Verification metrics calculator service.
Provides methods for calculating accuracy, confusion matrices, and error patterns
from verification records.
"""
from typing import Dict, List, Any
from src.core.verification_models import VerificationRecord
class VerificationMetricsCalculator:
"""Calculates performance metrics from verification records."""
@staticmethod
def calculate_accuracy(records: List[VerificationRecord]) -> float:
"""
Calculate overall accuracy from verification records.

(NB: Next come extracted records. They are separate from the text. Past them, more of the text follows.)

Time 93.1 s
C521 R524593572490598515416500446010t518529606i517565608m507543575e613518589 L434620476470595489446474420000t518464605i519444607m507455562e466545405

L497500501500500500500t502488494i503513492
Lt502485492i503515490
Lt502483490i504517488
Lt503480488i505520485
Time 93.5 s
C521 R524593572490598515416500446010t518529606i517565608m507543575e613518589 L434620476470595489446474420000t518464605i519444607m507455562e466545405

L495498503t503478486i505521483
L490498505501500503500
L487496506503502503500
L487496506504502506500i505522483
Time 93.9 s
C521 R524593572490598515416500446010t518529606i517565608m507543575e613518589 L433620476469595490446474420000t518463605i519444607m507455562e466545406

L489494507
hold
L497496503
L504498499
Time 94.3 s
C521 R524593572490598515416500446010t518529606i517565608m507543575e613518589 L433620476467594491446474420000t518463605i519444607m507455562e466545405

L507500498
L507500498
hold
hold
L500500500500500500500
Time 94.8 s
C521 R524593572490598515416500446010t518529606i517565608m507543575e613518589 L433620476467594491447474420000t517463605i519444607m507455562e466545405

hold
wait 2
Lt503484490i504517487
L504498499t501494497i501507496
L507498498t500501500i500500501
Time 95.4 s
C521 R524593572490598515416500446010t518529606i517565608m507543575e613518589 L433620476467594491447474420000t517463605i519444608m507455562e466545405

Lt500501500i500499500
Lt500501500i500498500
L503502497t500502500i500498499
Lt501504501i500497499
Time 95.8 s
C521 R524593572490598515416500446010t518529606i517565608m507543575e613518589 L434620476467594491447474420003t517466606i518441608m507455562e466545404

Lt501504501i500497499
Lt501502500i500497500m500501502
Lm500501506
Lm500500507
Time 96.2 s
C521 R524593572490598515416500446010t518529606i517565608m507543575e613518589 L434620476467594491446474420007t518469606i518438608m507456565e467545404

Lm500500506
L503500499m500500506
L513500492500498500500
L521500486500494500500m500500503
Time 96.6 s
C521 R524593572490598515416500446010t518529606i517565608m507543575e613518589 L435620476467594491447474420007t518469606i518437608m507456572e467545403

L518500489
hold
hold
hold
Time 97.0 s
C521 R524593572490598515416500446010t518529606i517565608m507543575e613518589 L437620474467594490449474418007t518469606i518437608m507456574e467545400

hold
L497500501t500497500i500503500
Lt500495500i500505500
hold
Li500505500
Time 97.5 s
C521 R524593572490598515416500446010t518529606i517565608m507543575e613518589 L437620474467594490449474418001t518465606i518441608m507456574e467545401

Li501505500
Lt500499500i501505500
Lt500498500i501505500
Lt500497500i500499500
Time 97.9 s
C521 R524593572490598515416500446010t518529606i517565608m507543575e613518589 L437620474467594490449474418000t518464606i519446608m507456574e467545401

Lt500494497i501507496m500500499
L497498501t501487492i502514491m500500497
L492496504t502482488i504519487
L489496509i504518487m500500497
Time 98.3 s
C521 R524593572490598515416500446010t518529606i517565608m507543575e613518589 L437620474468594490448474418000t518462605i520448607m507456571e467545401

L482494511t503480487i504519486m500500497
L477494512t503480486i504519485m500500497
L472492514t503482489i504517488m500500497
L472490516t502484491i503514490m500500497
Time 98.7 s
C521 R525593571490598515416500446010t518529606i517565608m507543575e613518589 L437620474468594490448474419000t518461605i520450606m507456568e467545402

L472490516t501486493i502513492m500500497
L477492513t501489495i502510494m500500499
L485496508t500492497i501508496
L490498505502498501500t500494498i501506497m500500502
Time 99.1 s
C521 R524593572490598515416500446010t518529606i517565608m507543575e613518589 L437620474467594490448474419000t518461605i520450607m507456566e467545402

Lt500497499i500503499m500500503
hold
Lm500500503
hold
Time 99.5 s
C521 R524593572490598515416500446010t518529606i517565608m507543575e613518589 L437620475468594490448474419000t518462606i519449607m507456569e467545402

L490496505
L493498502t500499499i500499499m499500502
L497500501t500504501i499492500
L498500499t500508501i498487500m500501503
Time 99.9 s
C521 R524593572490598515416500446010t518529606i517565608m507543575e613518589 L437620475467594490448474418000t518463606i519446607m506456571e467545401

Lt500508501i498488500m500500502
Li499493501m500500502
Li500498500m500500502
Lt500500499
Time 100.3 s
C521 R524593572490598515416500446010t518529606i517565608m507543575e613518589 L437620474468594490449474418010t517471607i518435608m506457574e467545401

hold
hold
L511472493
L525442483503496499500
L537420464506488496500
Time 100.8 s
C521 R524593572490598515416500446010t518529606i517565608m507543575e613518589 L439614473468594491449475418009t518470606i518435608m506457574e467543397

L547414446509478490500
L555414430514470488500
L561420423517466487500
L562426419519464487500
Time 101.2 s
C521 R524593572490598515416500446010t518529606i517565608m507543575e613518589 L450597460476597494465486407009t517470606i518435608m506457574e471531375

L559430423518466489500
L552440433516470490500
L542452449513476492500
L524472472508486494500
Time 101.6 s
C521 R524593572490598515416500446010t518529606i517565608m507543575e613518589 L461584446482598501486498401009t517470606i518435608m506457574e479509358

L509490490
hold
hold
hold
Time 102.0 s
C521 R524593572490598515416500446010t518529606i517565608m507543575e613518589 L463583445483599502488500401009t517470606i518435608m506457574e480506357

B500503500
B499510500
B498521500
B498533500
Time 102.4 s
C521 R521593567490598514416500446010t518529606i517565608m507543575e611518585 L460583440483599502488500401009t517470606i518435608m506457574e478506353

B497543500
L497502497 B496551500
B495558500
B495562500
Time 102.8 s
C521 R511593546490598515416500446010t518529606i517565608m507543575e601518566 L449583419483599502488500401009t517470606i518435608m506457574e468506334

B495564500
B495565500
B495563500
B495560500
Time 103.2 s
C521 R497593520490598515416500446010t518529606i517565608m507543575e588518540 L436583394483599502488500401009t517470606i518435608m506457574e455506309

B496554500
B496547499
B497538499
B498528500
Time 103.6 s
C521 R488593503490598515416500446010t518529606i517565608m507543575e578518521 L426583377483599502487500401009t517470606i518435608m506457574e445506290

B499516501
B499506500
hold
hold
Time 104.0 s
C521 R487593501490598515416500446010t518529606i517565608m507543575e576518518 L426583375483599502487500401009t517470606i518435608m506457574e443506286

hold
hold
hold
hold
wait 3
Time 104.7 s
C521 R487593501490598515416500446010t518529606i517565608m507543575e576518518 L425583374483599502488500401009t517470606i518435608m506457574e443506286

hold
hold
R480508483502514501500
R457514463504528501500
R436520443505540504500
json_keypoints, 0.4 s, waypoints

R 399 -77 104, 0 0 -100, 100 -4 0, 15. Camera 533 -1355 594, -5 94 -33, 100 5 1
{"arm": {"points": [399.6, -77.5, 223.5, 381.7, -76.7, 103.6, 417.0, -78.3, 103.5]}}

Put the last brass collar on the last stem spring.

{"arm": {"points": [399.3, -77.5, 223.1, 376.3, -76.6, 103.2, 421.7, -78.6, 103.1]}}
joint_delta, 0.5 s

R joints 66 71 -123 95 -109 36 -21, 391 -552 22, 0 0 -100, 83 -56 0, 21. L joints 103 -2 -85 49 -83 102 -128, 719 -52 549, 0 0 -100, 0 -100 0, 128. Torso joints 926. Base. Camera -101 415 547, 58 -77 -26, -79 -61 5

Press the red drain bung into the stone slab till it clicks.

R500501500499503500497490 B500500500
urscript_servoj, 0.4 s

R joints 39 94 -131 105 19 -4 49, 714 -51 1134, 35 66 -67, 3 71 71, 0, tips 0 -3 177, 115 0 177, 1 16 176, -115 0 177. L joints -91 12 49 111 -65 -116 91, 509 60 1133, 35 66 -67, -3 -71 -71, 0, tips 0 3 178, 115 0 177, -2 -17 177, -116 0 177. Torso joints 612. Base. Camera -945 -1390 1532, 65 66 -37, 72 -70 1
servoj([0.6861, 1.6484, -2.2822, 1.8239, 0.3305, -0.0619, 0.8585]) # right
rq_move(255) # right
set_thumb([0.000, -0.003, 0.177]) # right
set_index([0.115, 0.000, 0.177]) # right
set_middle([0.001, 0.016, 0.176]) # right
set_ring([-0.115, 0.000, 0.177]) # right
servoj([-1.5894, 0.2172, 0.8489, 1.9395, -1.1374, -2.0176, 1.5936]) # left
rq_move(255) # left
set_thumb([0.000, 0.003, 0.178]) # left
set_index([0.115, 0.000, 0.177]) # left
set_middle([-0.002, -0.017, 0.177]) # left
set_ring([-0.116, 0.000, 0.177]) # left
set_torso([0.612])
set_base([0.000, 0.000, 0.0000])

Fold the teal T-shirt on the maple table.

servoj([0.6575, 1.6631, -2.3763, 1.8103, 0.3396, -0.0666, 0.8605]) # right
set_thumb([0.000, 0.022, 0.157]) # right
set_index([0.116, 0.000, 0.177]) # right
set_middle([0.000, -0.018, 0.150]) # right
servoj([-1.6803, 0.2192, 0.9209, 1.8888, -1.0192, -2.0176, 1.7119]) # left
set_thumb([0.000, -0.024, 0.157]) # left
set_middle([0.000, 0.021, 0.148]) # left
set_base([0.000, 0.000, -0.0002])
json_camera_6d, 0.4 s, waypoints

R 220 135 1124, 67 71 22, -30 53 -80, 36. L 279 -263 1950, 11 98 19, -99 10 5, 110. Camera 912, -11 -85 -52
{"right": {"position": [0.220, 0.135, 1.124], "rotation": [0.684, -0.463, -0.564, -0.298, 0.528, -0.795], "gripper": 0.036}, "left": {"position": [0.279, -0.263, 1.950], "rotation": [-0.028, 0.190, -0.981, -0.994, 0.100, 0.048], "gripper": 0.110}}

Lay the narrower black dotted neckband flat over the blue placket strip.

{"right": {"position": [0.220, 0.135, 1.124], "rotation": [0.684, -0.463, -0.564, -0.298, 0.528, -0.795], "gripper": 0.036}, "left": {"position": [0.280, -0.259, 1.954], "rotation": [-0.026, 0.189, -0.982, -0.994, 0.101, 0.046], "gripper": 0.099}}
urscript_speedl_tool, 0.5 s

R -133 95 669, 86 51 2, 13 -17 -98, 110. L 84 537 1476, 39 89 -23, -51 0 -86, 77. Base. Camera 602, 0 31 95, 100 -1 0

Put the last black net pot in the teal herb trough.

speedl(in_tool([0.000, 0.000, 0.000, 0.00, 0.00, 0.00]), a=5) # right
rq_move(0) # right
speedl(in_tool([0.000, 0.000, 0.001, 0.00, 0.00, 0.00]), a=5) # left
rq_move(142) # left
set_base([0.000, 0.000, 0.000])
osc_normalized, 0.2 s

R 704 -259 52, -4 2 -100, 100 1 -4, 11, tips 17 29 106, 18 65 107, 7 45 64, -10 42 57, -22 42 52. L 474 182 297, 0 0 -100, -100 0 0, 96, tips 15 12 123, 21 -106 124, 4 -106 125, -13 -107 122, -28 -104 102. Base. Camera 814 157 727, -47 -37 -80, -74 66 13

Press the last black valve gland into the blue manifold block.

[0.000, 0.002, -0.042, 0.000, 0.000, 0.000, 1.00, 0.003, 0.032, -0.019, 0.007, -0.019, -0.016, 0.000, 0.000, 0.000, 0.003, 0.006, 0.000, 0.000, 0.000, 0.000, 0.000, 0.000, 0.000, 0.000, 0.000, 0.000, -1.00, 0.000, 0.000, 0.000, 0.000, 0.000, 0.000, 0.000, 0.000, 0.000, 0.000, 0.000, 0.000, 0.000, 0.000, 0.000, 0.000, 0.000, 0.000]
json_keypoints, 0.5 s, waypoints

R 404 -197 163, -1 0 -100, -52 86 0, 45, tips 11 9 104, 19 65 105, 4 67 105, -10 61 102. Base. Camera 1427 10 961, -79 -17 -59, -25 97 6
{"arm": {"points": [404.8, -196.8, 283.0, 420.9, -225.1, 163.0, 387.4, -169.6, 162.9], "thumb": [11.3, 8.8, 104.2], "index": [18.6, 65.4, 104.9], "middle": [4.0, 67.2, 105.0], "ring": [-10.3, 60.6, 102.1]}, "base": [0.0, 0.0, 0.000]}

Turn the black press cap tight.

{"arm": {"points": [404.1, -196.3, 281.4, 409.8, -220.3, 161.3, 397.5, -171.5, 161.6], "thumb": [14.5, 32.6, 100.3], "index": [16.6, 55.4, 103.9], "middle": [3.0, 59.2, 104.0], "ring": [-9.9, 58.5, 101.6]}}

Accuracy = (correct_count / total_count) * 100
Args:
records: List of verification records
Returns:
Accuracy as a percentage (0-100), or 0 if no records
"""
if not records:
return 0.0
correct_count = sum(1 for record in records if record.is_correct)
return (correct_count / len(records)) * 100
@staticmethod
def calculate_accuracy_by_type(
records: List[VerificationRecord],
) -> Dict[str, float]:
"""
Calculate accuracy for each classification type.
For each type (green, yellow, red), calculates:
accuracy = (correct_count_for_type / total_count_for_type) * 100
Args:
records: List of verification records
Returns:
Dictionary with keys "green", "yellow", "red" and accuracy percentages
"""
accuracy_by_type = {}
for classification_type in ["green", "yellow", "red"]:
type_records = [
r for r in records
if r.classifier_decision == classification_type
]
if type_records:
correct_count = sum(1 for r in type_records if r.is_correct)
accuracy_by_type[classification_type] = (
correct_count / len(type_records) * 100
)
else:
accuracy_by_type[classification_type] = 0.0
return accuracy_by_type
@staticmethod
def calculate_confusion_matrix(
records: List[VerificationRecord],
) -> Dict[str, Dict[str, int]]:
"""
Generate a confusion matrix from verification records.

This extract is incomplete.